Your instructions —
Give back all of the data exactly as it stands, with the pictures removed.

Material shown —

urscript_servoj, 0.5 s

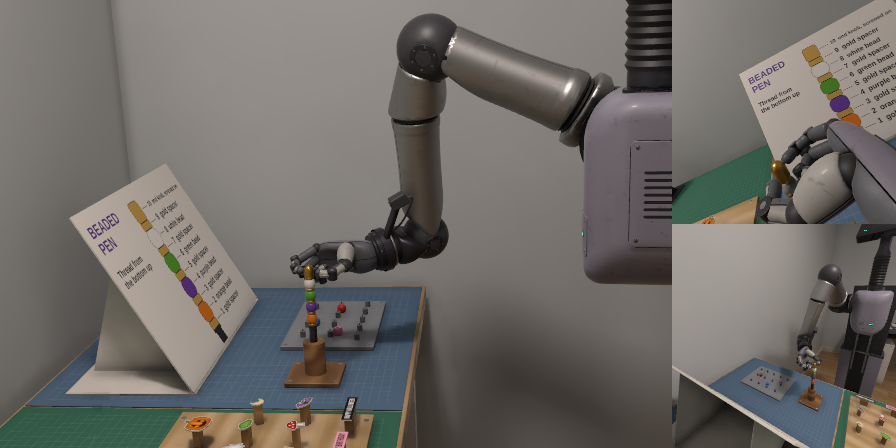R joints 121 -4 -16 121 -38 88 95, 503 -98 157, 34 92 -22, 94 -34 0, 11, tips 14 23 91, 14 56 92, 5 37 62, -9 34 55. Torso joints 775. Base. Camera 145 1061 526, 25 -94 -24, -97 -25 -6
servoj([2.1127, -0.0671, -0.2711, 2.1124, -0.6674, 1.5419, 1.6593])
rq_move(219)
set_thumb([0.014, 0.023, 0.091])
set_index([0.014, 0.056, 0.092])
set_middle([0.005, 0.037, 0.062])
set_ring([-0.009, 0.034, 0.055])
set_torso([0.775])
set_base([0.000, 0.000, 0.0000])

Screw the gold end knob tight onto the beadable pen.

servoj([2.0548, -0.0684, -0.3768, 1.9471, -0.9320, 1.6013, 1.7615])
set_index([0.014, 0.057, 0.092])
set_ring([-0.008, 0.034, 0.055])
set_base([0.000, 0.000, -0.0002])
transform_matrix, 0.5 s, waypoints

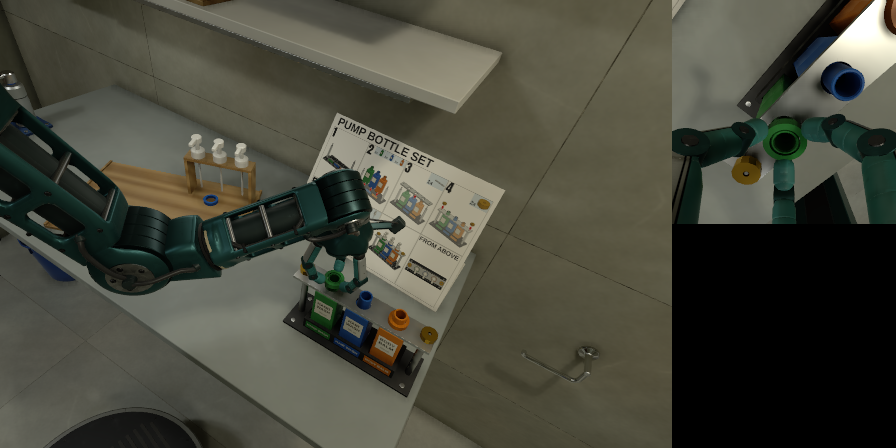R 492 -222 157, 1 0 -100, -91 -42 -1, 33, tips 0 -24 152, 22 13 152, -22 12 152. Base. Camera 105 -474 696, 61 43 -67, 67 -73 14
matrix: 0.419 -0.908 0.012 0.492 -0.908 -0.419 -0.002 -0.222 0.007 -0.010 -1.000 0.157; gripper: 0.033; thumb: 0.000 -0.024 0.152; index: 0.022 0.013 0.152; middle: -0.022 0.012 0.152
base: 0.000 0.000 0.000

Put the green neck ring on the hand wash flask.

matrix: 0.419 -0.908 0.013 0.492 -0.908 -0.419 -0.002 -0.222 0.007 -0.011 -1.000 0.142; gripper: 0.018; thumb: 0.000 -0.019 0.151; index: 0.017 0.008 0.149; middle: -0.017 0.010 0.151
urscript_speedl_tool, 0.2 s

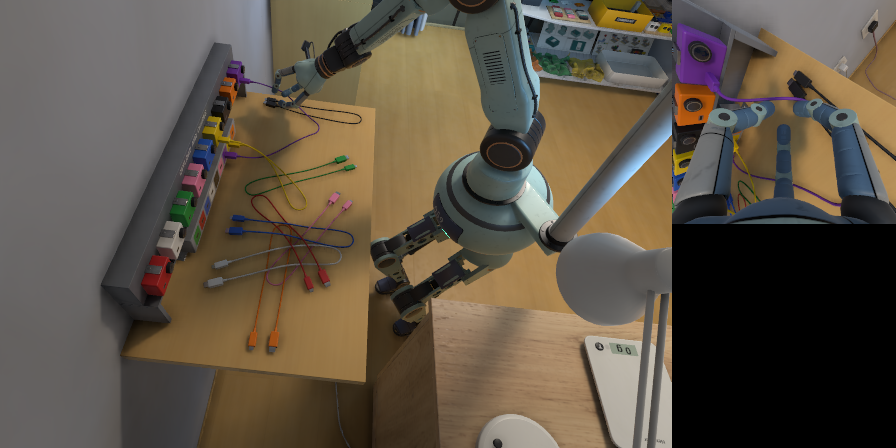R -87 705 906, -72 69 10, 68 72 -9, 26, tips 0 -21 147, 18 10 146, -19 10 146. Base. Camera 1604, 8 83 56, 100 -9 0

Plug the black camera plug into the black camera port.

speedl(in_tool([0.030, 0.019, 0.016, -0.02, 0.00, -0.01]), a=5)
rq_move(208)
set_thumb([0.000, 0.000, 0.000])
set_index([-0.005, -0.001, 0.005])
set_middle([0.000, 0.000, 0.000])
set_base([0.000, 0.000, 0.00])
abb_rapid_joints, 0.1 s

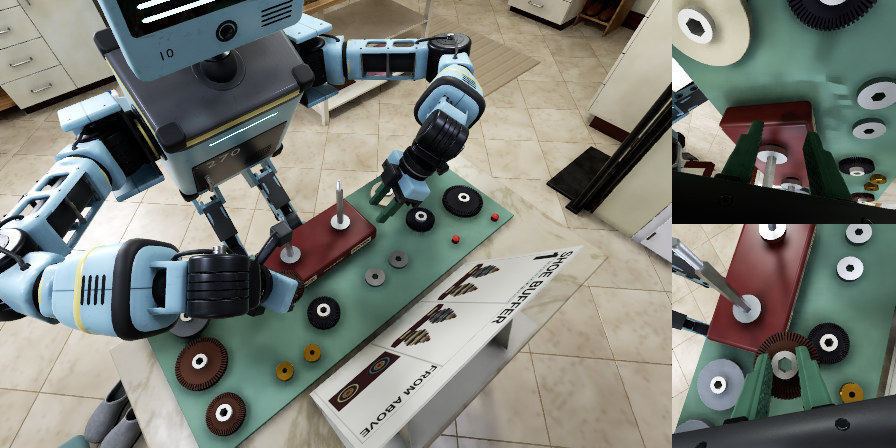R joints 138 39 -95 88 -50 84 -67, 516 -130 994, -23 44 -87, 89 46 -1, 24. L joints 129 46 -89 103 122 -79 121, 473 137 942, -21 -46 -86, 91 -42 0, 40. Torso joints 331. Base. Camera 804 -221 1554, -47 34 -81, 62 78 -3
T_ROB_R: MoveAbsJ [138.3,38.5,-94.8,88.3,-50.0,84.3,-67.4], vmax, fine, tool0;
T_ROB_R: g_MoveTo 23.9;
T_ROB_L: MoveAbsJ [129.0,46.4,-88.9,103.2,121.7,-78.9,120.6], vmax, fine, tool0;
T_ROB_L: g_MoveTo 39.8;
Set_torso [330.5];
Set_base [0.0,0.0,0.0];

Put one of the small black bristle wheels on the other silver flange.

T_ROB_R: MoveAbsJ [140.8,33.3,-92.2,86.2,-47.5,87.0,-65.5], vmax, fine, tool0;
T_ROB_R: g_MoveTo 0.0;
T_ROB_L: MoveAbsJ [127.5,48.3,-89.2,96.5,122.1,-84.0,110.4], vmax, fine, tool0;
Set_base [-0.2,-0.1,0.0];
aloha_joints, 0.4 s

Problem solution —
urscript_servoj, 0.5 s

R joints 121 -4 -16 121 -38 88 95, 503 -98 157, 34 92 -22, 94 -34 0, 11, tips 14 23 91, 14 56 92, 5 37 62, -9 34 55. Torso joints 775. Base. Camera 145 1061 526, 25 -94 -24, -97 -25 -6
servoj([2.1127, -0.0671, -0.2711, 2.1124, -0.6674, 1.5419, 1.6593])
rq_move(219)
set_thumb([0.014, 0.023, 0.091])
set_index([0.014, 0.056, 0.092])
set_middle([0.005, 0.037, 0.062])
set_ring([-0.009, 0.034, 0.055])
set_torso([0.775])
set_base([0.000, 0.000, 0.0000])

Screw the gold end knob tight onto the beadable pen.

servoj([2.0548, -0.0684, -0.3768, 1.9471, -0.9320, 1.6013, 1.7615])
set_index([0.014, 0.057, 0.092])
set_ring([-0.008, 0.034, 0.055])
set_base([0.000, 0.000, -0.0002])
transform_matrix, 0.5 s, waypoints

R 492 -222 157, 1 0 -100, -91 -42 -1, 33, tips 0 -24 152, 22 13 152, -22 12 152. Base. Camera 105 -474 696, 61 43 -67, 67 -73 14
matrix: 0.419 -0.908 0.012 0.492 -0.908 -0.419 -0.002 -0.222 0.007 -0.010 -1.000 0.157; gripper: 0.033; thumb: 0.000 -0.024 0.152; index: 0.022 0.013 0.152; middle: -0.022 0.012 0.152
base: 0.000 0.000 0.000

Put the green neck ring on the hand wash flask.

matrix: 0.419 -0.908 0.013 0.492 -0.908 -0.419 -0.002 -0.222 0.007 -0.011 -1.000 0.142; gripper: 0.018; thumb: 0.000 -0.019 0.151; index: 0.017 0.008 0.149; middle: -0.017 0.010 0.151
urscript_speedl_tool, 0.2 s

R -87 705 906, -72 69 10, 68 72 -9, 26, tips 0 -21 147, 18 10 146, -19 10 146. Base. Camera 1604, 8 83 56, 100 -9 0

Plug the black camera plug into the black camera port.

speedl(in_tool([0.030, 0.019, 0.016, -0.02, 0.00, -0.01]), a=5)
rq_move(208)
set_thumb([0.000, 0.000, 0.000])
set_index([-0.005, -0.001, 0.005])
set_middle([0.000, 0.000, 0.000])
set_base([0.000, 0.000, 0.00])
abb_rapid_joints, 0.1 s

R joints 138 39 -95 88 -50 84 -67, 516 -130 994, -23 44 -87, 89 46 -1, 24. L joints 129 46 -89 103 122 -79 121, 473 137 942, -21 -46 -86, 91 -42 0, 40. Torso joints 331. Base. Camera 804 -221 1554, -47 34 -81, 62 78 -3
T_ROB_R: MoveAbsJ [138.3,38.5,-94.8,88.3,-50.0,84.3,-67.4], vmax, fine, tool0;
T_ROB_R: g_MoveTo 23.9;
T_ROB_L: MoveAbsJ [129.0,46.4,-88.9,103.2,121.7,-78.9,120.6], vmax, fine, tool0;
T_ROB_L: g_MoveTo 39.8;
Set_torso [330.5];
Set_base [0.0,0.0,0.0];

Put one of the small black bristle wheels on the other silver flange.

T_ROB_R: MoveAbsJ [140.8,33.3,-92.2,86.2,-47.5,87.0,-65.5], vmax, fine, tool0;
T_ROB_R: g_MoveTo 0.0;
T_ROB_L: MoveAbsJ [127.5,48.3,-89.2,96.5,122.1,-84.0,110.4], vmax, fine, tool0;
Set_base [-0.2,-0.1,0.0];
aloha_joints, 0.4 s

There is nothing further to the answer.